Notations used to represent numbers are discussed in the article
numeral systems. An important development in the history of numerals
was the development of a positional system, like modern decimals, which
can represent very large numbers. The Roman numerals require extra
symbols for larger numbers.
History
First use of
numbers
Bones and other artifacts have been discovered with marks cut into
them that many believe are
tally marks.[4]
These tally marks may have been used for counting elapsed time, such as
numbers of days, lunar cycles or keeping records of quantities, such as
of animals.
A tallying system has no concept of place value (as in modern
decimal
notation), which limits its representation of large numbers. Nonetheless
tallying systems are considered the first kind of abstract numeral
system.
The first known system with place value was the
Mesopotamian base 60 system (ca.
3400 BC) and the earliest known base 10 system dates to 3100 BC in
Egypt.[5]
Zero
The use of 0 as a number should be distinguished from its use as a
placeholder numeral in
place-value systems. Many ancient texts used 0. Babylonian (Modern
Iraq) and Egyptian texts used it. Egyptians used the word nfr to
denote zero balance in
double entry accounting entries. Indian texts used a
Sanskrit word Shunye or
shunya to refer to the
concept of void. In mathematics texts this word often refers to
the number zero.[6]
Records show that the
Ancient Greeks seemed unsure about the status of 0 as a number: they
asked themselves "how can 'nothing' be something?" leading to
interesting
philosophical and, by the Medieval period, religious arguments about
the nature and existence of 0 and the
vacuum.
The
paradoxes of
Zeno of Elea depend in large part on the uncertain interpretation of
0. (The ancient Greeks even questioned whether
1 was a number.)
The late
Olmec people of south-central
Mexico
began to use a true zero (a shell
glyph) in
the New World possibly by the 4th century BC
but certainly by 40 BC, which became an integral part of
Maya numerals and the
Maya calendar. Mayan arithmetic used base 4 and base 5 written as
base 20. Sanchez in 1961 reported a base 4, base 5 "finger" abacus.
By 130 AD,
Ptolemy,
influenced by
Hipparchus and the Babylonians, was using a symbol for 0 (a small
circle with a long overbar) within a sexagesimal numeral system
otherwise using alphabetic
Greek numerals.
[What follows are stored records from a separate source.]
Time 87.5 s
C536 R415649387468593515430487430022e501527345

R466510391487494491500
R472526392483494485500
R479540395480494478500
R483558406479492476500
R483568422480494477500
Because it was used alone, not as just a
placeholder, this
Hellenistic zero was the first documented use of a true zero
in the Old World. In later
Byzantine manuscripts of his Syntaxis Mathematica (Almagest),
the Hellenistic zero had morphed into the
Greek letter
omicron
(otherwise meaning 70).
Another true zero was used in tables alongside
Roman numerals by 525 (first known use by
Dionysius Exiguus), but as a word,
nulla meaning nothing, not as a symbol. When division
produced 0 as a remainder, nihil,
also meaning nothing, was used. These medieval zeros were used by
all future medieval
computists (calculators of
Easter).
An isolated use of their initial, N, was used in a table of Roman
numerals by
Bede or a colleague about 725, a true zero symbol.
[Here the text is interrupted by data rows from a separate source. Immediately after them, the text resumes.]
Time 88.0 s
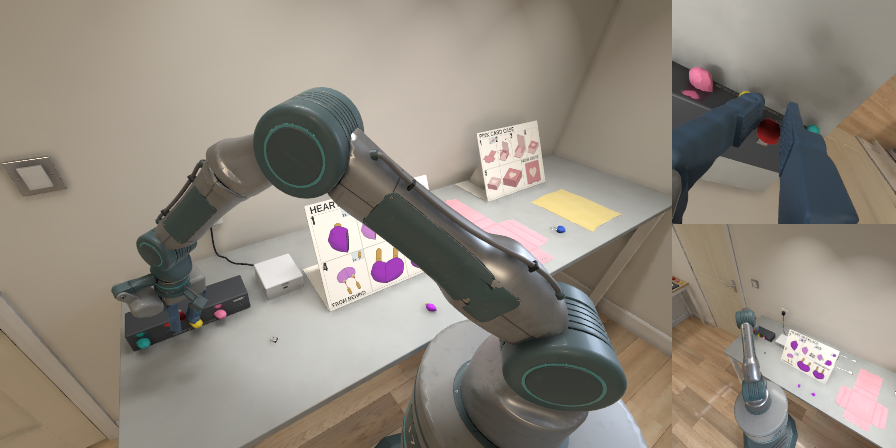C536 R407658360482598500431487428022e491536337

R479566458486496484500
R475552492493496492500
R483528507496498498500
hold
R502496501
An early documented use of the zero by
Brahmagupta (in the
Brāhmasphuṭasiddhānta) dates to 628. He treated 0 as a number
and discussed operations involving it, including
division. By this time (the 7th century) the concept had clearly
reached Cambodia as
Khmer numerals, and documentation shows the idea later spreading to
China and
the
Islamic world.
Negative numbers
The abstract concept of negative numbers was recognized as early as
100 BC – 50 BC. The
Chinese
Nine Chapters on the Mathematical Art (Chinese:
Jiu-zhang Suanshu) contains methods
for finding the areas of figures; red rods were used to denote positive
coefficients, black for negative.[7]
This is the earliest known mention of negative numbers in the East; the
first reference in a Western work was in the 3rd century in
Greece.
Diophantus referred to the equation equivalent to
4x + 20 = 0 (the solution is
negative) in
Arithmetica, saying that the equation gave an absurd result.
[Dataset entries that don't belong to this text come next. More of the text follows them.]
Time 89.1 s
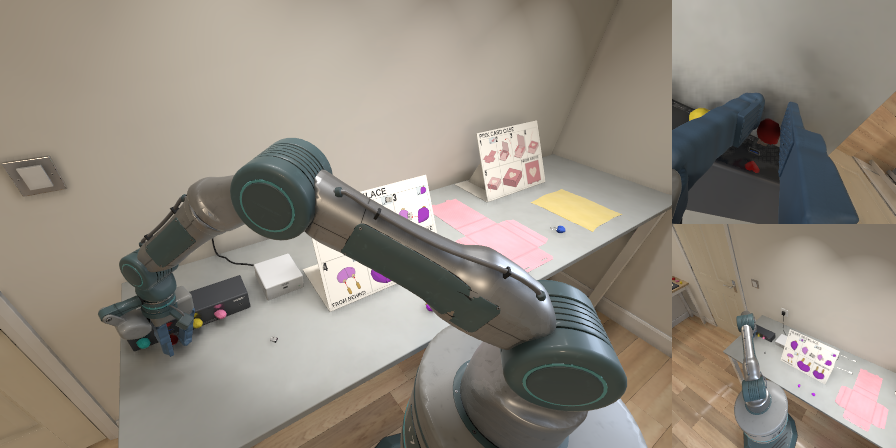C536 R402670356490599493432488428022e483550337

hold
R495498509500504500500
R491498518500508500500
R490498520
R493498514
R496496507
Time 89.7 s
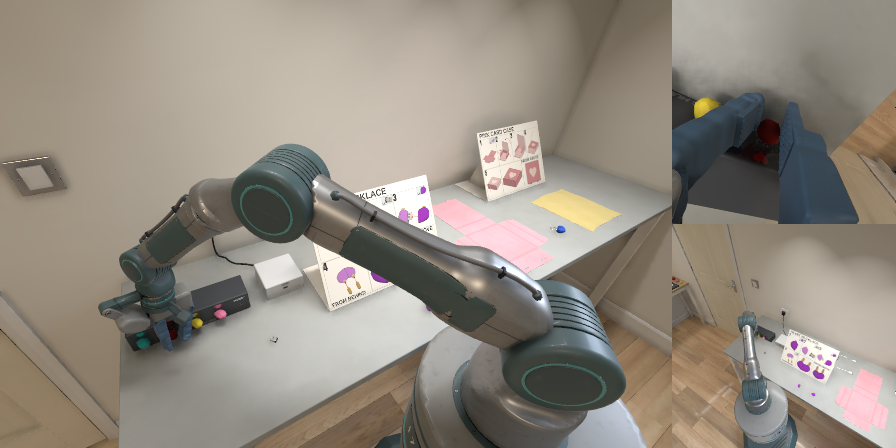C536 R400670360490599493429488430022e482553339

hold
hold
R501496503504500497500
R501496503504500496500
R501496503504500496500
During the 600s, negative numbers were in use in
India to
represent debts. Diophantus' previous reference was discussed more
explicitly by Indian mathematician
Brahmagupta, in
Brāhmasphuṭasiddhānta 628, who used negative numbers to produce
the general form
quadratic formula that remains in use today. However, in the
12th century in India,
Bhaskara gives negative roots for quadratic equations but says the
negative value "is in this case not to be taken, for it is inadequate;
people do not approve of negative roots."
European
mathematicians, for the most part, resisted the concept of negative
numbers until the 17th century, although
Fibonacci allowed negative solutions in financial problems where
they could be interpreted as debts (chapter 13 of
Liber Abaci, 1202) and later as losses (in
Flos). At the same time, the
Chinese were indicating negative numbers either by drawing a diagonal
stroke through the right-most non-zero digit of the corresponding
positive number's numeral.[8]
The first use of negative numbers in a European work was by
Chuquet during the 15th century. He used them as
exponents, but referred to them as "absurd numbers".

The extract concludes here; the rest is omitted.